Derzeit werden Nahverkehrszüge des privaten niederländischen Eisenbahnunternehmens Arriva auf belgischen Gleisen getestet. Ziel dieser Test ist eine Abnahme der Züge durch die belgischen Bahnbehörden, damit diese mittelfristig im Rahmen des Dreiländerzuges Aachen-Maastricht-Lüttich verkehrenden auch in unserem Land zugelassen werden können.

Ein Arriva-Nahverkehrszug auf dem Weg nach Maastricht beim Zwischenhalt in Aachen-West

Die Test der Arriva-Nahverkehrszüge für den Dreiländerzug Aachen-Maastricht-Lüttich sind vor allem im Hinblick auf die sicherheitstechnischen Auflagen für Belgien und für Europa notwendig.


Arriva will möglichst zum Fahrplanwechsel im Dezember 2023 diese direkte Verbindung zwischen den drei Euregio Maas-Rhein-Metropolen Aachen in Deutschland, Maastricht in den Niederlanden und Lüttich in Belgien aufnehmen.


„Die Tests sind ein Teil des Zulassungsprozesses für unsere Züge in Belgien“, sagte Arriva-Sprecher Stefan Claessens letzte Woche gegenüber dem VRT-Sender Radio 2/Limburg, denn die Testzüge sind dort vor einigen Tagen in der dortigen Provinzhauptstadt Hasset gesehen worden.
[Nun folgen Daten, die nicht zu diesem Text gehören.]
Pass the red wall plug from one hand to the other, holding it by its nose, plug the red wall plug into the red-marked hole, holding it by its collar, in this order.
Direktzüge zwischen den Euregio Maas-Rhein-Metropolen

Die Abnahme dieser Züge in Belgien richtet sich auch und gerade auf das europäische Eisenbahn-Sicherheitssystem ETCS, wie Claessens weiter erklärte: „In dieser Phase richten sich die Tests vor allem auf das ETCS-System. Das ist ein Sicherheitssystem, dass Fahrbefehle an die Züge weitergibt. Diese Züge sind bereits in Deutschland und in den Niederlanden zugelassen (wo sie bereits zwischen Aachen und Maastricht unterwegs sind (Red.)) und unser Ziel ist eine erste Fahrt des Dreiländerzuges in Belgien im Dezember 2023.“


Nicht die ersten Testfahrten

Bei den Arriva-Nahverkehrszügen für den Dreiländerzug handelt es sich um Fahrzeuge des Typs („Fast Light Intercity and Regional Train“ bzw. „Flinker Leichter Intercity- und Regional-Triebzug“) vom schweizerischen Eisenbahnhersteller Stadler Rail.


Vor einigen Jahren wurden diese Züge schon einmal in Belgien getestet, doch damals verlief die Sache im Sand, weil es offenbar von belgischer Seite her Bedenken in Sachen ausländische und private Konkurrenz auf dem eigenen Schienennetz gab. Ob diese Bedenken inzwischen bei der NMBS/SNCB bzw. beim bahneigenen Infrastruktur-Dienstleister Infrabel zu den Akten gelegt wurden, ist eine andere Frage.

Auch ist noch unklar, ob und wie man z.B. die ebenfalls zur Euregio gehörende limburgische Provinzhauptstadt Hasselt darin irgendwie einbeziehen könnte. Bisher fahren belgische Nahverkehrszüge von Maastricht aus über Lüttich nach Hasselt. Direkte Züge im Nahverkehr zwischen Aachen und Lüttich soll es aber ab Dezember 2023 wieder geben.